The effect of exenatide BID on cardiovascular outcomes has also been assessed in a pooled meta-analysis of cardiovascular safety data from 12 long-term, randomized, placebo- or insulin comparator-controlled trials.⁷⁶ The pooled relative risk for primary MACE for users of exenatide BID versus the comparator favored exenatide, suggesting no increased cardiovascular risk associated with exenatide use versus insulin or placebo. Two additional meta-analyses did not find any increase in the incidence of MACE in users of GLP-1RAs compared with comparators.^77,78 Both studies showed that the GLP-1RAs were associated with a significantly lower risk of MACE compared with placebo, but not with active comparators (with the exception of pioglitazone).^77,78 Consistent with these two studies, a sequential analysis of long-term trials comparing the effect of GLP-1RAs with other glucose-lowering drugs or placebo⁷⁹ as well as a large comparative safety study of GLP-1RAs versus other glucose-lowering agents⁸⁰ both demonstrated no significant difference in the risk of cardiovascular events between drug classes.

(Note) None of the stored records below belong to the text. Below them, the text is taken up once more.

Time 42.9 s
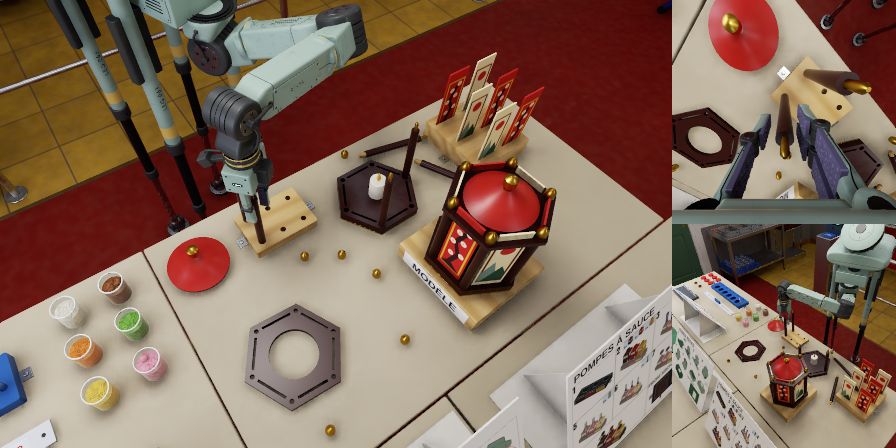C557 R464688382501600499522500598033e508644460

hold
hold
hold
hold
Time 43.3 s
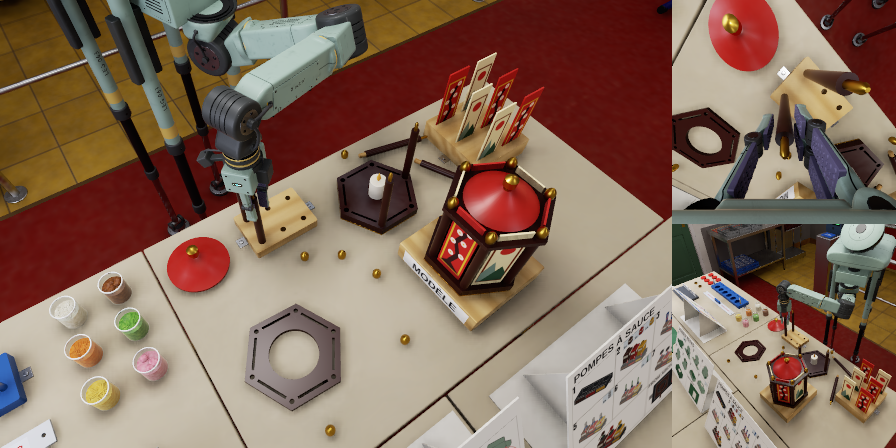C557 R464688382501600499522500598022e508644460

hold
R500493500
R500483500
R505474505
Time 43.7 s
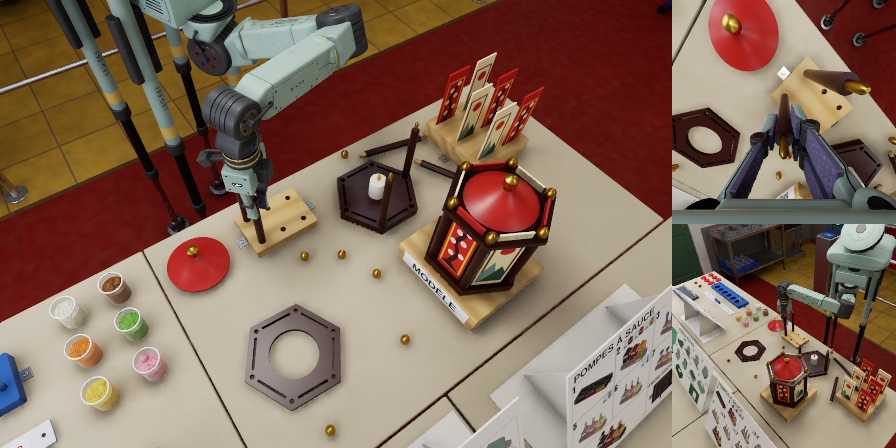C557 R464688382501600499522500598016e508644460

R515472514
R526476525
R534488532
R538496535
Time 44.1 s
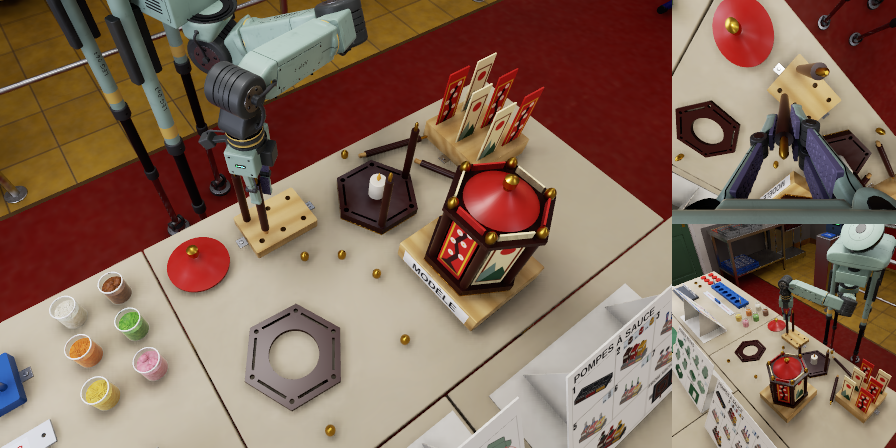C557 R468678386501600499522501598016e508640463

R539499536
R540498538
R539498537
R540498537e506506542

Real-world data can also provide some insight into the impact of the GLP-1RAs on cardiovascular risk in patients with T2D. Retrospective studies have suggested that exena-tide BID, with or without concomitant insulin, significantly reduced the risk of cardiovascular events compared with insulin⁸¹ and that exenatide BID is associated with a lower risk of cardiovascular events and hospitalizations versus other glucose-lowering therapies.⁸²

The present review included prospective and retrospective studies that compared the efficacy and safety of approved GLP-1RAs with other currently available glucose-lowering therapies in the treatment of patients with T2D, with data showing clinical benefit of GLP-1RAs over other glucose-lowering therapies. However, it is critical to consider the patient selection criteria, background medications, properties of the individual GLP-1RAs, drug exposure across dose intervals, and outcome definitions of each study. Furthermore, the patient characteristics in these studies need to be taken into account to assess the generalizability of the results to the T2D population at large; overly strict criteria limit the applicability of the data to everyday clinical practice.

Conclusion

This systematic analysis shows that GLP-1RAs were generally as effective as, or more effective than, oral glucose-lowering therapies in improving glycemic parameters such as HbA1c and FG in patients with T2D. The reduction in HbA1c with GLP-1RAs tended to be similar or smaller compared with the reductions achieved with insulin therapy, with less hypoglycemia. GLP-1RAs were consistently more effective at reducing weight than oral glucose-lowering therapies and insulin. Additionally, the GLP-1RAs appeared to have favorable effects on cardiovascular risk factors such as BP and lipid levels. In summary, GLP-1RAs are an effective, safe, and well-tolerated treatment option for T2D, with minimal risk of hypoglycemia and providing modest weight loss.

Author contributions

All authors have contributed sufficiently to the project to be included as authors. The authors contributed equally to the conception and design of the systematic review and literature search, interpretation of the results, and drafting of the manuscript.

Acknowledgments

Sheridan Henness, PhD, of inScience Communications, Springer Healthcare, provided medical writing support funded by AstraZeneca. The development of this manuscript was supported by AstraZeneca.

Disclosure

PA Levin has received grants from AstraZeneca, Boehringer Ingelheim, Eli Lilly, Merck, Novo Nordisk, and Sanofi. He is a consultant for AstraZeneca, Novo Nordisk, and Sanofi, and a speaker for AstraZeneca, Boehringer Ingelheim, Eli Lily, GlaxoSmithKline, Janssen, Novo Nordisk, and Sanofi. H Nguyen was an employee of AstraZeneca at the time this review was conceived and drafted. ET Wittbrodt is an employee of AstraZeneca. SC Kim has received research grants to the Brigham and Women’s Hospital from Astra-Zeneca, Bristol-Myers Squibb, Genentech, Lilly, and Pfizer. The authors report no other conflicts of interest in this work.